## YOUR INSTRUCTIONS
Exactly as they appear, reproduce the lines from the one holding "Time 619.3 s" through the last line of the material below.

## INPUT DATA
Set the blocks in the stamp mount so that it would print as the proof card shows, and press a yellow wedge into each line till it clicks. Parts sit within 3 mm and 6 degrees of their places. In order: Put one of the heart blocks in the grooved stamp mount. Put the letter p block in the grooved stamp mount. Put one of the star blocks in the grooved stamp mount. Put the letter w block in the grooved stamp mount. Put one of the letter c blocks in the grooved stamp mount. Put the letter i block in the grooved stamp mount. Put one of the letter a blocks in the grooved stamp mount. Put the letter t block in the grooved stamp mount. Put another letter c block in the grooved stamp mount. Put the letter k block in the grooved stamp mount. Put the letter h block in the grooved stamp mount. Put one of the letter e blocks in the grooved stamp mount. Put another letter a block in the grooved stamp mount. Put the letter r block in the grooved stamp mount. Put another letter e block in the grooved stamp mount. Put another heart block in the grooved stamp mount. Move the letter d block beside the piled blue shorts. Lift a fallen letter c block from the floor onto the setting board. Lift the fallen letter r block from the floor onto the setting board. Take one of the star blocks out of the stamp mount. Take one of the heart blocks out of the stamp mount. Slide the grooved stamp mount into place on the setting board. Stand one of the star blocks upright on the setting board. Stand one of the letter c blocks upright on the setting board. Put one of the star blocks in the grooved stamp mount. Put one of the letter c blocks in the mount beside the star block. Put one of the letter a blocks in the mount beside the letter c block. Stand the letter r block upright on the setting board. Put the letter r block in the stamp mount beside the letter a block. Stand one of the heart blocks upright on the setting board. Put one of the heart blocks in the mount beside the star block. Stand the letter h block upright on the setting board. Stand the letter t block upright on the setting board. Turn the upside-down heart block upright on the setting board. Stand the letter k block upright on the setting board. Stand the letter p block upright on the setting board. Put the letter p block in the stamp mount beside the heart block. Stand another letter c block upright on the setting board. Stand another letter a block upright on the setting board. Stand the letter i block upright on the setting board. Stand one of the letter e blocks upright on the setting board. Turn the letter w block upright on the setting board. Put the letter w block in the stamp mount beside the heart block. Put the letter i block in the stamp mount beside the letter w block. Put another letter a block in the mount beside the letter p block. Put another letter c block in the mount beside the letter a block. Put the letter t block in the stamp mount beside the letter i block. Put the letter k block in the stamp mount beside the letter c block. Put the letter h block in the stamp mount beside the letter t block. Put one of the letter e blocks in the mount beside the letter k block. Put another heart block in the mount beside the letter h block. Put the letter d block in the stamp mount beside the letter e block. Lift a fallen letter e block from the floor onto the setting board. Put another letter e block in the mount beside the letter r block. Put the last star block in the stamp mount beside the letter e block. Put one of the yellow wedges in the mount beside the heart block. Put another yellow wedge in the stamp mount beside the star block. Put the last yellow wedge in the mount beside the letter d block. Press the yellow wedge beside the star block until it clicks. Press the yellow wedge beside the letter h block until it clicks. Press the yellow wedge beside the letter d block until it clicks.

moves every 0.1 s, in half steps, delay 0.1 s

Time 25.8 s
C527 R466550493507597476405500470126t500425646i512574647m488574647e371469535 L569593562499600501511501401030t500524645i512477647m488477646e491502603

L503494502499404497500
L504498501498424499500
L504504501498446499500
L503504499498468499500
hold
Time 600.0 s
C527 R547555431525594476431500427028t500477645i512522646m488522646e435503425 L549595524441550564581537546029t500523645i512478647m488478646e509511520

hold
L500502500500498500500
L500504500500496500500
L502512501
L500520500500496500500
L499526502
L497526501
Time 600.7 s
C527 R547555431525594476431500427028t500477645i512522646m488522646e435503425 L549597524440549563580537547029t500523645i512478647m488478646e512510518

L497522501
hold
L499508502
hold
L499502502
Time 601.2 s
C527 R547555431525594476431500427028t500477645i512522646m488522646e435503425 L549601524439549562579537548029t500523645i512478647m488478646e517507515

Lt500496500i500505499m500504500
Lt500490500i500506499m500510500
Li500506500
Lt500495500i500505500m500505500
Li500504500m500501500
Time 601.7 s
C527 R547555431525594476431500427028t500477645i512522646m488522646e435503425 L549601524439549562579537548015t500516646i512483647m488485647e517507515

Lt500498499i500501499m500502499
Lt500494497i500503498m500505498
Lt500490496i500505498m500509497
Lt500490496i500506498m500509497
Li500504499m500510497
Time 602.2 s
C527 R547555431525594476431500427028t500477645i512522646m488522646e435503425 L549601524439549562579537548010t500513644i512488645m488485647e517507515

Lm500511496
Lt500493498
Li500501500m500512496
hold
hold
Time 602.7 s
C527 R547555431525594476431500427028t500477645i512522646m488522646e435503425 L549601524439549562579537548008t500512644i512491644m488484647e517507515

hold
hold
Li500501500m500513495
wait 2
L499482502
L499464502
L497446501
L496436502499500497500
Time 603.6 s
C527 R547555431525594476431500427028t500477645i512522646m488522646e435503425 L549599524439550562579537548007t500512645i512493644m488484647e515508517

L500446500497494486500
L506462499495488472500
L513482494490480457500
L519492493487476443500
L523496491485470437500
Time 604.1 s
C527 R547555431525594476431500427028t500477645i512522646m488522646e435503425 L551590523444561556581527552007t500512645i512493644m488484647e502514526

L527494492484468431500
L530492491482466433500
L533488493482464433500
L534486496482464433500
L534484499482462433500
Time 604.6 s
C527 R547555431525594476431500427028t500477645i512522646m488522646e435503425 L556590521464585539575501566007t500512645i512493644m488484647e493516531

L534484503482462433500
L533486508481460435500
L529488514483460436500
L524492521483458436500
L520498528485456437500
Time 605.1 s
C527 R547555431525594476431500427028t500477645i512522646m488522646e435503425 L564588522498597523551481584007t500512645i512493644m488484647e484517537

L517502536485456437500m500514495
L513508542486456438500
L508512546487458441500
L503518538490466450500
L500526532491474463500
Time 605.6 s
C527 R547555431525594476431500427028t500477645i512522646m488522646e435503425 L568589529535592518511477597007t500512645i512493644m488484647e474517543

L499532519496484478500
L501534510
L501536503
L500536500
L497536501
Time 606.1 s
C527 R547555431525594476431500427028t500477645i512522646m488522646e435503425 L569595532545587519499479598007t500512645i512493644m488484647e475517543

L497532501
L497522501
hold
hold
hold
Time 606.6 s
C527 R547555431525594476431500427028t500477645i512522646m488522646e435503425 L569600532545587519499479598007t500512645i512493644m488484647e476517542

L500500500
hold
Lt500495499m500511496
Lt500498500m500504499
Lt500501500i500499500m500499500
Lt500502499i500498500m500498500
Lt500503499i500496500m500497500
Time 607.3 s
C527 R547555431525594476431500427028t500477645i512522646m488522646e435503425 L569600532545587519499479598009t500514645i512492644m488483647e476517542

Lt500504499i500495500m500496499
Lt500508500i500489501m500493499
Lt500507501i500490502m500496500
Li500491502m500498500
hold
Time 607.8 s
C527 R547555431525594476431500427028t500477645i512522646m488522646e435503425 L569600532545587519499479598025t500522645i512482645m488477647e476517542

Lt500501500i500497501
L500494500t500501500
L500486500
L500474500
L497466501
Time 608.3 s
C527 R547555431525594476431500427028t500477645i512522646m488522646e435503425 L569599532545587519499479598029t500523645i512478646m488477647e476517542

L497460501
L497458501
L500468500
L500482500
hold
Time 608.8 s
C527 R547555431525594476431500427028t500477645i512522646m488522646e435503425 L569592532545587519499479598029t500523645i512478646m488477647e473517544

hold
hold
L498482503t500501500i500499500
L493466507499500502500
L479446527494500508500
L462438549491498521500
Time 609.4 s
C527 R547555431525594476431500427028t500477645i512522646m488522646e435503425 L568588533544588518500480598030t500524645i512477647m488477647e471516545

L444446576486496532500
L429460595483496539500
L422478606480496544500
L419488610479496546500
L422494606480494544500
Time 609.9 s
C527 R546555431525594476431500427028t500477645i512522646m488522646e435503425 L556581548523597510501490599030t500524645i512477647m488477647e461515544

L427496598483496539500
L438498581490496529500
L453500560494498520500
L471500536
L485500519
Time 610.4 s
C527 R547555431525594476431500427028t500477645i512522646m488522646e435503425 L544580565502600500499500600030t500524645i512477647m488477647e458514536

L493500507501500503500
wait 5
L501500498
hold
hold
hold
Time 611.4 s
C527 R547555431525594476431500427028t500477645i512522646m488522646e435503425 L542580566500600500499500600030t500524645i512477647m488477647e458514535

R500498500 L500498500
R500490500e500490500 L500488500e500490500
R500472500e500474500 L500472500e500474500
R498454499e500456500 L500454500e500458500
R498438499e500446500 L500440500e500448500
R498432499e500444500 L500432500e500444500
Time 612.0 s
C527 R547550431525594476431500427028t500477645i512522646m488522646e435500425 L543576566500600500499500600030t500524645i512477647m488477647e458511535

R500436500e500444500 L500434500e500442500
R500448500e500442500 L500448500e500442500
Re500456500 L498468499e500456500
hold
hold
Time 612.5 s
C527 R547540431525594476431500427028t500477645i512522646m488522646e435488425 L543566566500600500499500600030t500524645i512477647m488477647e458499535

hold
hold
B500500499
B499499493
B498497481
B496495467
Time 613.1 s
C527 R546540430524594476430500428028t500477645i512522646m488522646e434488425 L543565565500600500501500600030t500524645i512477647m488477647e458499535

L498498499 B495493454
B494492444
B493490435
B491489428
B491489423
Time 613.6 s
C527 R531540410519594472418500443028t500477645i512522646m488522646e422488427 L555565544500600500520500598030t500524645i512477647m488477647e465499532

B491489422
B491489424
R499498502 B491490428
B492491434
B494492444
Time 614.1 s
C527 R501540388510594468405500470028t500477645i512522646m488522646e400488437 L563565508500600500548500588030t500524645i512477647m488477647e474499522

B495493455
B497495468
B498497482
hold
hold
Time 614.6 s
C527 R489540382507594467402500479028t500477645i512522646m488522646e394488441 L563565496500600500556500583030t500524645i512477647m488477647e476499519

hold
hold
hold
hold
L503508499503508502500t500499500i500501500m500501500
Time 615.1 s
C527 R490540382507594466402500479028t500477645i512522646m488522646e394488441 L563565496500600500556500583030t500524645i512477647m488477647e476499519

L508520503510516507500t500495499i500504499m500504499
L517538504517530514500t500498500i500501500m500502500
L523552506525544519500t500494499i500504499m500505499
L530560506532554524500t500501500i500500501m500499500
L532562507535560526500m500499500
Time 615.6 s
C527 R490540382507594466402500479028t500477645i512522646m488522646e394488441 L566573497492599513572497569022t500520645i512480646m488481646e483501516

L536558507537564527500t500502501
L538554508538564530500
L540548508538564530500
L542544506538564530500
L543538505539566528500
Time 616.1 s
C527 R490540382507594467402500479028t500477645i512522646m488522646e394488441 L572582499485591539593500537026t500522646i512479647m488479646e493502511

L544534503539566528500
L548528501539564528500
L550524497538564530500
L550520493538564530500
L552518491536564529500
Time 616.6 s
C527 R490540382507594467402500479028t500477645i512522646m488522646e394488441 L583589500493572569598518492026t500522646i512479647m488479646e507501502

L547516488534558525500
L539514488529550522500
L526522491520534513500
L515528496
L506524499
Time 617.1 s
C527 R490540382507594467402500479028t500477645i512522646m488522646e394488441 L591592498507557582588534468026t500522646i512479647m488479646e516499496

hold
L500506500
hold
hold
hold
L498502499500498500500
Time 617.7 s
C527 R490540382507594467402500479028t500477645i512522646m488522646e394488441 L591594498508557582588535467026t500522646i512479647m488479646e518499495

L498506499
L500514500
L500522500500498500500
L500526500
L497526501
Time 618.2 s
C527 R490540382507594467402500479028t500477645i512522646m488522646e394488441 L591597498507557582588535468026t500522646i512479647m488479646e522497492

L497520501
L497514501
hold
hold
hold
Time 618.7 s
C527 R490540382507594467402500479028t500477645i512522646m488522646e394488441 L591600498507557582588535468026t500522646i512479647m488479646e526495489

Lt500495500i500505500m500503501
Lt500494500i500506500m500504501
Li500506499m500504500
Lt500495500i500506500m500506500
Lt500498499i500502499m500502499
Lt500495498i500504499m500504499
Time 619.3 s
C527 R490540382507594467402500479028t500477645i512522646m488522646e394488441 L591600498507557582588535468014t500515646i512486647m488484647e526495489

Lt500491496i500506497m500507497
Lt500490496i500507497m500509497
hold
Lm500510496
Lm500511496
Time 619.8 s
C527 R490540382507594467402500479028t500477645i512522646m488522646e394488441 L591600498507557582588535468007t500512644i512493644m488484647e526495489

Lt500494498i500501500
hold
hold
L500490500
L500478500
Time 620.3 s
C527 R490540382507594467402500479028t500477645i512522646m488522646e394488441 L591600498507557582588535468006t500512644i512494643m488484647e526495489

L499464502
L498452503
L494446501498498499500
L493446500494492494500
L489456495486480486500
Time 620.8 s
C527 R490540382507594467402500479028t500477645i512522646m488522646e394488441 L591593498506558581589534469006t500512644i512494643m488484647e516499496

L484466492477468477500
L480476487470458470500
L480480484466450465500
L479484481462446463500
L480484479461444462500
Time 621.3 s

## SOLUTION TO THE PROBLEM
Time 619.3 s
C527 R490540382507594467402500479028t500477645i512522646m488522646e394488441 L591600498507557582588535468014t500515646i512486647m488484647e526495489

Lt500491496i500506497m500507497
Lt500490496i500507497m500509497
hold
Lm500510496
Lm500511496
Time 619.8 s
C527 R490540382507594467402500479028t500477645i512522646m488522646e394488441 L591600498507557582588535468007t500512644i512493644m488484647e526495489

Lt500494498i500501500
hold
hold
L500490500
L500478500
Time 620.3 s
C527 R490540382507594467402500479028t500477645i512522646m488522646e394488441 L591600498507557582588535468006t500512644i512494643m488484647e526495489

L499464502
L498452503
L494446501498498499500
L493446500494492494500
L489456495486480486500
Time 620.8 s
C527 R490540382507594467402500479028t500477645i512522646m488522646e394488441 L591593498506558581589534469006t500512644i512494643m488484647e516499496

L484466492477468477500
L480476487470458470500
L480480484466450465500
L479484481462446463500
L480484479461444462500
Time 621.3 s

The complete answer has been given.